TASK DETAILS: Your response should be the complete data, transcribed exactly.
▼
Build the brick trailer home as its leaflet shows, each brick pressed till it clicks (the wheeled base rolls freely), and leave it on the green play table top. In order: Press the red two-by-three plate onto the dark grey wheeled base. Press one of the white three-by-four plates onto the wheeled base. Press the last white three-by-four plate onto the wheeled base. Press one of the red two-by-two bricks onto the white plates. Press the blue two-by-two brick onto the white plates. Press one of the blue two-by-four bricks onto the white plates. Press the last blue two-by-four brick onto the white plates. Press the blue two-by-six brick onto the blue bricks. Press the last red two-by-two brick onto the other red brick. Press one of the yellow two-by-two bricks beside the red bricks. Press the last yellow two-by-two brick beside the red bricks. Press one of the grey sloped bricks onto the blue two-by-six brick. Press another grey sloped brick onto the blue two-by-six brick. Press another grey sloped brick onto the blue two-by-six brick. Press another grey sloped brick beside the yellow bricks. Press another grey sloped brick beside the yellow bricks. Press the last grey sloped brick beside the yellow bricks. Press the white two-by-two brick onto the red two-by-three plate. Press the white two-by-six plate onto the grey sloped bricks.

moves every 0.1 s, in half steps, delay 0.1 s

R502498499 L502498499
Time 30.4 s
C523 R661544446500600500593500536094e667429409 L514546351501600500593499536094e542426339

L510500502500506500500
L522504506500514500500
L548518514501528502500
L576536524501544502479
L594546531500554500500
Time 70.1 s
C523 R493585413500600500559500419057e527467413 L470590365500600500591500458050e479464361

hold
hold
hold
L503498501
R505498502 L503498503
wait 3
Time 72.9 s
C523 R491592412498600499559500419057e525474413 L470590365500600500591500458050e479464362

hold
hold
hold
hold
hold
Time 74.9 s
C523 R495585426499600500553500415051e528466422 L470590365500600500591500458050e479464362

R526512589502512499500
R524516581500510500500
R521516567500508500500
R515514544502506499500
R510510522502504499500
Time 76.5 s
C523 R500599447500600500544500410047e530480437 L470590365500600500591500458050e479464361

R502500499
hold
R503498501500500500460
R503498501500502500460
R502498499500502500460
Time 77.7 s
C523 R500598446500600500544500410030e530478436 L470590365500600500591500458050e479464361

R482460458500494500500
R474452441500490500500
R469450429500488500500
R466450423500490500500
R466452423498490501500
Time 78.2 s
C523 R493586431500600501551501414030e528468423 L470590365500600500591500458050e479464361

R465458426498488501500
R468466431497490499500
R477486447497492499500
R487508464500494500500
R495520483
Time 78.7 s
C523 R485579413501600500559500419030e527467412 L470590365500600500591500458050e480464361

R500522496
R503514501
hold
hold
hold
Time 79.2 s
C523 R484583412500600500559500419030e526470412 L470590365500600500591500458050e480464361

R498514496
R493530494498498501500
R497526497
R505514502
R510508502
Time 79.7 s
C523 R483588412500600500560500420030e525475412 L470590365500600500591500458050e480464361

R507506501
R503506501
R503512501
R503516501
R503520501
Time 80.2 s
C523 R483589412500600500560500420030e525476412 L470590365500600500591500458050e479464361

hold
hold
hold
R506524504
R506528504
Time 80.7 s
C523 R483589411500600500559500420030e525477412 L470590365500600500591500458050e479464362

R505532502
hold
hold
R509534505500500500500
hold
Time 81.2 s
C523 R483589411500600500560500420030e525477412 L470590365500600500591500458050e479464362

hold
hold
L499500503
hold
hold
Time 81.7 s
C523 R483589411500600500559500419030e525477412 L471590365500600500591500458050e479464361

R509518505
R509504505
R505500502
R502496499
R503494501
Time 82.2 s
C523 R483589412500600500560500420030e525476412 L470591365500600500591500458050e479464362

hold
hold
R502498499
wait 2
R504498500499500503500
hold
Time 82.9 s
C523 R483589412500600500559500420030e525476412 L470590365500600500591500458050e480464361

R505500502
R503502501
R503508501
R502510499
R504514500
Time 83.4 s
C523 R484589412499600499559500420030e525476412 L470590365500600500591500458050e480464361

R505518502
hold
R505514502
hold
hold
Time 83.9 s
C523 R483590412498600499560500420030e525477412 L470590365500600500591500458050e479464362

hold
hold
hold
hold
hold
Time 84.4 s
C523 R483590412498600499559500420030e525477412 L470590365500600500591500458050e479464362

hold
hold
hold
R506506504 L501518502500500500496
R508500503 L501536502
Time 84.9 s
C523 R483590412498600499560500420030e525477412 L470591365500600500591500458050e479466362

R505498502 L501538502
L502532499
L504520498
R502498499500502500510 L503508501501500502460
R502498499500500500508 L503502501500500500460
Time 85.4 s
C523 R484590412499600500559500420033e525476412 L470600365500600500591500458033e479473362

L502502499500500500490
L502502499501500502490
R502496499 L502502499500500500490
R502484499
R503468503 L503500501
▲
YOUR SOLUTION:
Build the brick trailer home as its leaflet shows, each brick pressed till it clicks (the wheeled base rolls freely), and leave it on the green play table top. In order: Press the red two-by-three plate onto the dark grey wheeled base. Press one of the white three-by-four plates onto the wheeled base. Press the last white three-by-four plate onto the wheeled base. Press one of the red two-by-two bricks onto the white plates. Press the blue two-by-two brick onto the white plates. Press one of the blue two-by-four bricks onto the white plates. Press the last blue two-by-four brick onto the white plates. Press the blue two-by-six brick onto the blue bricks. Press the last red two-by-two brick onto the other red brick. Press one of the yellow two-by-two bricks beside the red bricks. Press the last yellow two-by-two brick beside the red bricks. Press one of the grey sloped bricks onto the blue two-by-six brick. Press another grey sloped brick onto the blue two-by-six brick. Press another grey sloped brick onto the blue two-by-six brick. Press another grey sloped brick beside the yellow bricks. Press another grey sloped brick beside the yellow bricks. Press the last grey sloped brick beside the yellow bricks. Press the white two-by-two brick onto the red two-by-three plate. Press the white two-by-six plate onto the grey sloped bricks.

moves every 0.1 s, in half steps, delay 0.1 s

R502498499 L502498499
Time 30.4 s
C523 R661544446500600500593500536094e667429409 L514546351501600500593499536094e542426339

L510500502500506500500
L522504506500514500500
L548518514501528502500
L576536524501544502479
L594546531500554500500
Time 70.1 s
C523 R493585413500600500559500419057e527467413 L470590365500600500591500458050e479464361

hold
hold
hold
L503498501
R505498502 L503498503
wait 3
Time 72.9 s
C523 R491592412498600499559500419057e525474413 L470590365500600500591500458050e479464362

hold
hold
hold
hold
hold
Time 74.9 s
C523 R495585426499600500553500415051e528466422 L470590365500600500591500458050e479464362

R526512589502512499500
R524516581500510500500
R521516567500508500500
R515514544502506499500
R510510522502504499500
Time 76.5 s
C523 R500599447500600500544500410047e530480437 L470590365500600500591500458050e479464361

R502500499
hold
R503498501500500500460
R503498501500502500460
R502498499500502500460
Time 77.7 s
C523 R500598446500600500544500410030e530478436 L470590365500600500591500458050e479464361

R482460458500494500500
R474452441500490500500
R469450429500488500500
R466450423500490500500
R466452423498490501500
Time 78.2 s
C523 R493586431500600501551501414030e528468423 L470590365500600500591500458050e479464361

R465458426498488501500
R468466431497490499500
R477486447497492499500
R487508464500494500500
R495520483
Time 78.7 s
C523 R485579413501600500559500419030e527467412 L470590365500600500591500458050e480464361

R500522496
R503514501
hold
hold
hold
Time 79.2 s
C523 R484583412500600500559500419030e526470412 L470590365500600500591500458050e480464361

R498514496
R493530494498498501500
R497526497
R505514502
R510508502
Time 79.7 s
C523 R483588412500600500560500420030e525475412 L470590365500600500591500458050e480464361

R507506501
R503506501
R503512501
R503516501
R503520501
Time 80.2 s
C523 R483589412500600500560500420030e525476412 L470590365500600500591500458050e479464361

hold
hold
hold
R506524504
R506528504
Time 80.7 s
C523 R483589411500600500559500420030e525477412 L470590365500600500591500458050e479464362

R505532502
hold
hold
R509534505500500500500
hold
Time 81.2 s
C523 R483589411500600500560500420030e525477412 L470590365500600500591500458050e479464362

hold
hold
L499500503
hold
hold
Time 81.7 s
C523 R483589411500600500559500419030e525477412 L471590365500600500591500458050e479464361

R509518505
R509504505
R505500502
R502496499
R503494501
Time 82.2 s
C523 R483589412500600500560500420030e525476412 L470591365500600500591500458050e479464362

hold
hold
R502498499
wait 2
R504498500499500503500
hold
Time 82.9 s
C523 R483589412500600500559500420030e525476412 L470590365500600500591500458050e480464361

R505500502
R503502501
R503508501
R502510499
R504514500
Time 83.4 s
C523 R484589412499600499559500420030e525476412 L470590365500600500591500458050e480464361

R505518502
hold
R505514502
hold
hold
Time 83.9 s
C523 R483590412498600499560500420030e525477412 L470590365500600500591500458050e479464362

hold
hold
hold
hold
hold
Time 84.4 s
C523 R483590412498600499559500420030e525477412 L470590365500600500591500458050e479464362

hold
hold
hold
R506506504 L501518502500500500496
R508500503 L501536502
Time 84.9 s
C523 R483590412498600499560500420030e525477412 L470591365500600500591500458050e479466362

R505498502 L501538502
L502532499
L504520498
R502498499500502500510 L503508501501500502460
R502498499500500500508 L503502501500500500460
Time 85.4 s
C523 R484590412499600500559500420033e525476412 L470600365500600500591500458033e479473362

L502502499500500500490
L502502499501500502490
R502496499 L502502499500500500490
R502484499
R503468503 L503500501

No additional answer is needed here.